因为思绪早已经是空白一片,再生不出什么波澜了。
左右礼官对视一眼,斟酌着开口提醒道:
“陛下,皇后娘娘依仗已至崇光门下,请陛下赐冠。”
萧越收回目光,应了声,“知道了。”
玄黑的衣袍一步一步随着萧越有些不稳的步履晃荡着,冕上的珠旒也摇晃磕碰着发出清脆的声响。
身后的礼官本想出声提醒面前的帝王注意仪态端方,可他们在石阶转角处忽然得以瞥见萧越脸上神色。

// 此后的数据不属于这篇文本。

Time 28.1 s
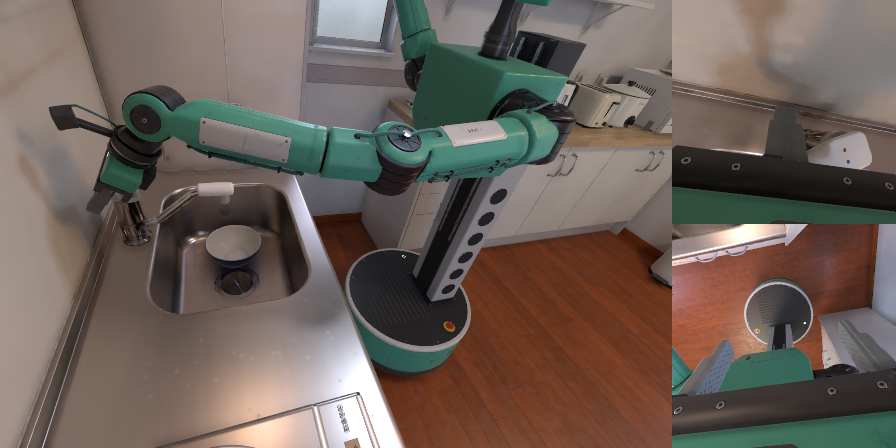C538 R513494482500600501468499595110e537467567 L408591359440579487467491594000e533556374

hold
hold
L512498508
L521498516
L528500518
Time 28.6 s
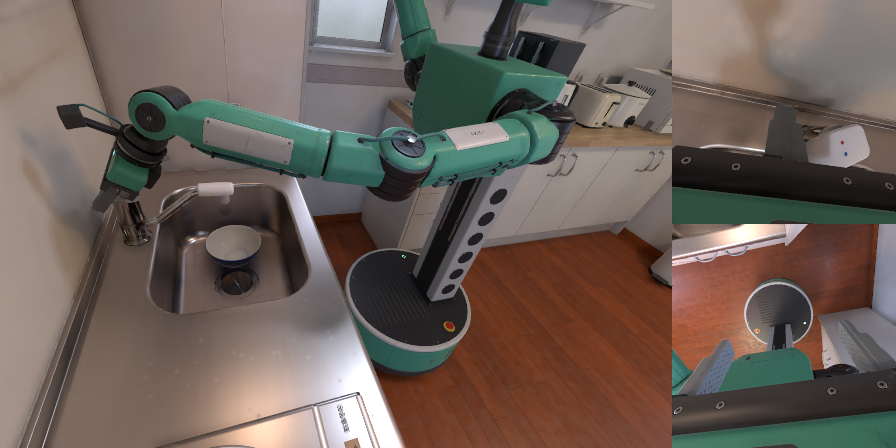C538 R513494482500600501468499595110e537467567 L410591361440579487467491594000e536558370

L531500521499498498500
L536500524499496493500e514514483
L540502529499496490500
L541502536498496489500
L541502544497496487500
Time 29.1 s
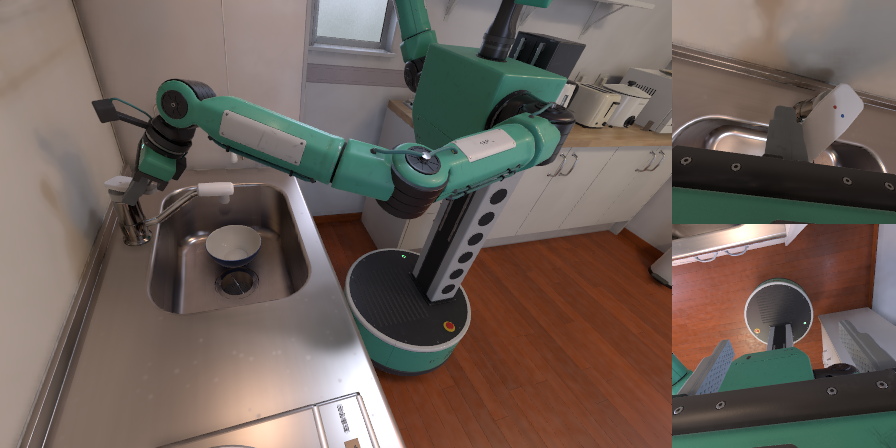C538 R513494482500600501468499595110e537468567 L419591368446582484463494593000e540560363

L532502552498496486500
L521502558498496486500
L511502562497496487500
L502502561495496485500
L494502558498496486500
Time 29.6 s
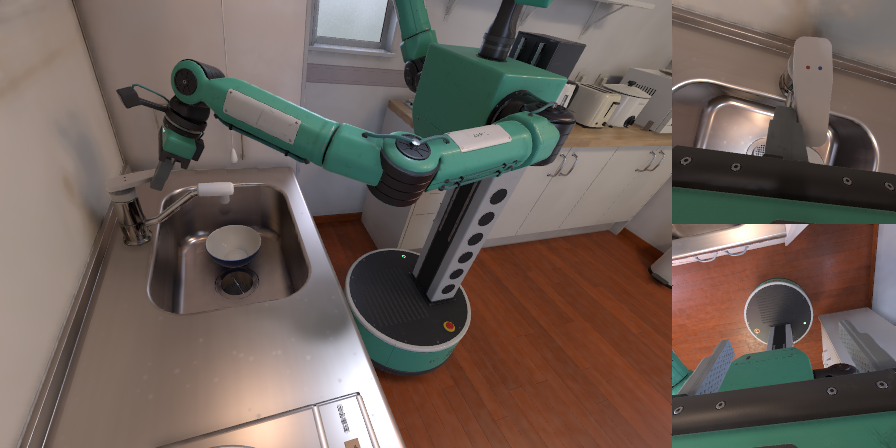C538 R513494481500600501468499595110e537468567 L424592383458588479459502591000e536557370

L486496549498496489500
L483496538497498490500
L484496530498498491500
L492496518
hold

即便只是匆匆一瞥,也还是让他们都不约而同止住了话头。
陛下弱冠就位及九五,天下四国除了西凉未有定数其余尽数收入囊中,如今又是封后结发之日,该是何等恣意?
实则怎么如同丢了魂一般。
于是他们再看萧越那摇摇晃晃的背影,一时不觉得是仪态不好,反倒琢磨出一些失魂落魄的意思来。
第128章 区区肉体凡胎,如何伤得了本公主
马车摇摇晃晃漫无目的地行驶着。
沈晚撩开车帘一角,瞥见四处人声沸沸。
她一时有些怔然,如今再见这世间之景,竟然已恍然如隔世了。
从前书上说,芜、樾、齐三国暴君当道,凉则遍生巫蛊之祸,四国都难有安居乐业之所。
她刚来这里时,东芜百姓的确面黄肌瘦者多,想必那时的南樾也是一样。
可如今的南樾四处不闭户,连小摊贩都能常见摊主不在却未有人哄抢的东西的情景。
世道是盛世还是乱世,不必要多深入朝局,观黎民百姓如何便能悉数明了。
如今太平盛世已初现一角。
可惜,她再也看不到了。
这本书中的故事也该告一段落了,她虽有一梦还未实现,可那与她无关了。
因为她也已经走到尽头了。
经年不得安稳,郁结成疾,让她如今唯剩残躯一副。
即便从此以后再没有什么性命之忧,爱恨纠缠困着她,可她的身子,也是早已养不回来了。
沈晚放下车帘,薄薄的肩背靠在车厢上,恍然忆起从前她与萧越一同去昭霖寺进香的场景。
总也点不燃的香,和那句“红尘伤寿”。
原来一切早有预料。
冥冥之中,厚重压抑又避无可避的宿命之感让沈晚觉得更加身心俱疲。
她从前总觉得事在人为,可如今的一切,让她不得不向天意低头。
天命不可违。
沈晚阖上眼,嘴角缓慢扯开一抹苍白的笑。
“阿越,你从前说让我盼着下辈子别遇到你,我却想求来世我们好好地在一起。”
“可你好像从不信这虚妄神佛轮回之说,这可…怎么办呢…”
*
夜里风寒,灯芯被吹得微微摇晃。
沈晚坐在客栈的窗边,提着笔一笔一画地写着。
她披着一件大氅,那是萧越的。
她不禁想,萧越从前穿着这件大氅环着她时,她好像就不会觉得冷了。
可如今寒风拂过,依旧遍体生寒,冰凉彻骨。